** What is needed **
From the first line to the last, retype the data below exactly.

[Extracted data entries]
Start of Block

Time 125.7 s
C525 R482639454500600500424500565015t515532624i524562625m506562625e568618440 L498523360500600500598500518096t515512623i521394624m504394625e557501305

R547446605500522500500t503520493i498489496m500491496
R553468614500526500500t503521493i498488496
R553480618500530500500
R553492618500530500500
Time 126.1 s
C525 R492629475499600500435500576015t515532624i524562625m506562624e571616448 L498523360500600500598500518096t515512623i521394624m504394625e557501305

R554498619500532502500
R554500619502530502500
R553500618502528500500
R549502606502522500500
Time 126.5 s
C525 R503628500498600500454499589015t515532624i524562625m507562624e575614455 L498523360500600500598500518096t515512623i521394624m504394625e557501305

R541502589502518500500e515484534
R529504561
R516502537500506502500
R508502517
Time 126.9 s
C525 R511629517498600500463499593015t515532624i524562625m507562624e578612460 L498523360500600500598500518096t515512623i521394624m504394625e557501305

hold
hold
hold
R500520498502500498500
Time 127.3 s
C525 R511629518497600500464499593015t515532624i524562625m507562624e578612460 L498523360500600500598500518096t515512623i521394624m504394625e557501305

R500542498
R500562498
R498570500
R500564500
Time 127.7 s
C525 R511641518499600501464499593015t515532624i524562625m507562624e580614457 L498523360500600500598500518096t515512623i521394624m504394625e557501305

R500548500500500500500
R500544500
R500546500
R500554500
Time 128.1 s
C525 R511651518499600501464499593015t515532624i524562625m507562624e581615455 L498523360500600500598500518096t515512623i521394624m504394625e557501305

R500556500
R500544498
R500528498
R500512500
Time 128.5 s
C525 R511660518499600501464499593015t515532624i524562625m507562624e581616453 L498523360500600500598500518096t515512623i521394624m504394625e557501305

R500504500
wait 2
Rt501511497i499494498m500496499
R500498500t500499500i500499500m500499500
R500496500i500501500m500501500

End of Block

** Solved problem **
Time 125.7 s
C525 R482639454500600500424500565015t515532624i524562625m506562625e568618440 L498523360500600500598500518096t515512623i521394624m504394625e557501305

R547446605500522500500t503520493i498489496m500491496
R553468614500526500500t503521493i498488496
R553480618500530500500
R553492618500530500500
Time 126.1 s
C525 R492629475499600500435500576015t515532624i524562625m506562624e571616448 L498523360500600500598500518096t515512623i521394624m504394625e557501305

R554498619500532502500
R554500619502530502500
R553500618502528500500
R549502606502522500500
Time 126.5 s
C525 R503628500498600500454499589015t515532624i524562625m507562624e575614455 L498523360500600500598500518096t515512623i521394624m504394625e557501305

R541502589502518500500e515484534
R529504561
R516502537500506502500
R508502517
Time 126.9 s
C525 R511629517498600500463499593015t515532624i524562625m507562624e578612460 L498523360500600500598500518096t515512623i521394624m504394625e557501305

hold
hold
hold
R500520498502500498500
Time 127.3 s
C525 R511629518497600500464499593015t515532624i524562625m507562624e578612460 L498523360500600500598500518096t515512623i521394624m504394625e557501305

R500542498
R500562498
R498570500
R500564500
Time 127.7 s
C525 R511641518499600501464499593015t515532624i524562625m507562624e580614457 L498523360500600500598500518096t515512623i521394624m504394625e557501305

R500548500500500500500
R500544500
R500546500
R500554500
Time 128.1 s
C525 R511651518499600501464499593015t515532624i524562625m507562624e581615455 L498523360500600500598500518096t515512623i521394624m504394625e557501305

R500556500
R500544498
R500528498
R500512500
Time 128.5 s
C525 R511660518499600501464499593015t515532624i524562625m507562624e581616453 L498523360500600500598500518096t515512623i521394624m504394625e557501305

R500504500
wait 2
Rt501511497i499494498m500496499
R500498500t500499500i500499500m500499500
R500496500i500501500m500501500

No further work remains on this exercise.